For instructions on running the examples, see the following sections:

Table 2. HLS design examples
Focus area	Name	Description
Linear algebra	QRD	Uses the Modified Gram-Schmidt algorithm for QR factorization of a matrix.
Signal processing	interp_decim_filter	Implements a simple and efficient interpolation/decimation filter.
Simple design	`counter`	Implements a simple and efficient 32-bit counter component.
Video processing	YUV2RGB	Implements a basic YUV422 to RGB888 color space conversion.
Video processing	image_downsample	Implements an image downsampling algorithm to scale an image to a smaller size using bilinear interpolation.

HLS Design Tutorials

The HLS design tutorials show you important HLS-specific programming concepts as well demonstrating good coding practices.

Each tutorial has a README file that gives you details about what the tutorial covers and instructions on how to run the tutorial.

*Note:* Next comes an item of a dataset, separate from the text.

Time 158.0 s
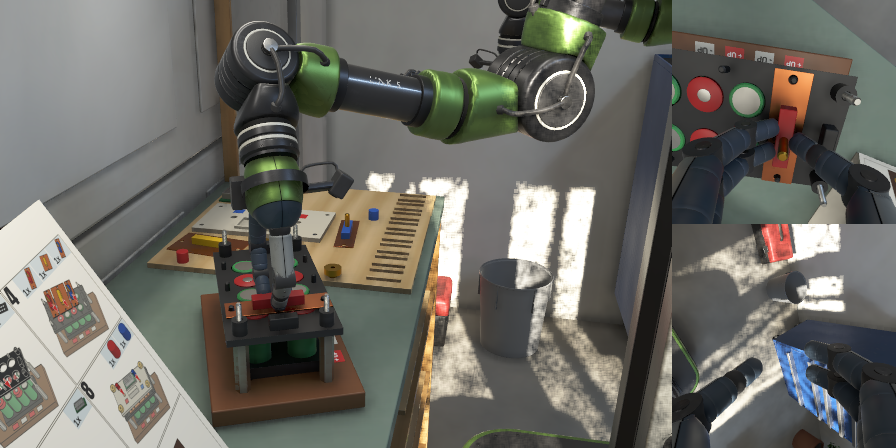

Table 3. Arbitrary precision datatypes design tutorials
Name	Description
You can find these tutorials in the following location on your Intel® Quartus® Prime system: `<quartus_installdir>/hls/examples/tutorials/ac_datatypes`
ac_fixed_constructor	Demonstrates the use of the `ac_fixed` constructor where you can get a better QoR by using minor variations in coding style.
ac_fixed_math_library	Demonstrates the use of the Intel® HLS Compiler `ac_fixed_math` fixed point math library functions.
ac_int_basic_ops	Demonstrates the operators available for the `ac_int` class.
ac_int_overflow	Demonstrates the usage of the `DEBUG_AC_INT_WARNING` and `DEBUG_AC_INT_ERROR` keywords to help detect overflow during emulation runtime.
You can find these tutorials in the following location on your Intel® Quartus® Prime system: `<quartus_installdir>/hls/examples/tutorials/hls_float`
`1_reduced_double`	Demonstrates how your application can benefit from `hls_float` by changing the underlining type from `double` to `hls_float<11, 44>` (reduced double).
`2_explicit_arithmetic`	Demonstrates how to use the explicit versions of `hls_float` binary operators to perform floating-point arithmetic operations based on your needs.
`3_conversions`	Demonstrates when conversions appear in designs with `hls_float` types and how to use different conversion modes to generate compile-type constants using various `hls_float` types.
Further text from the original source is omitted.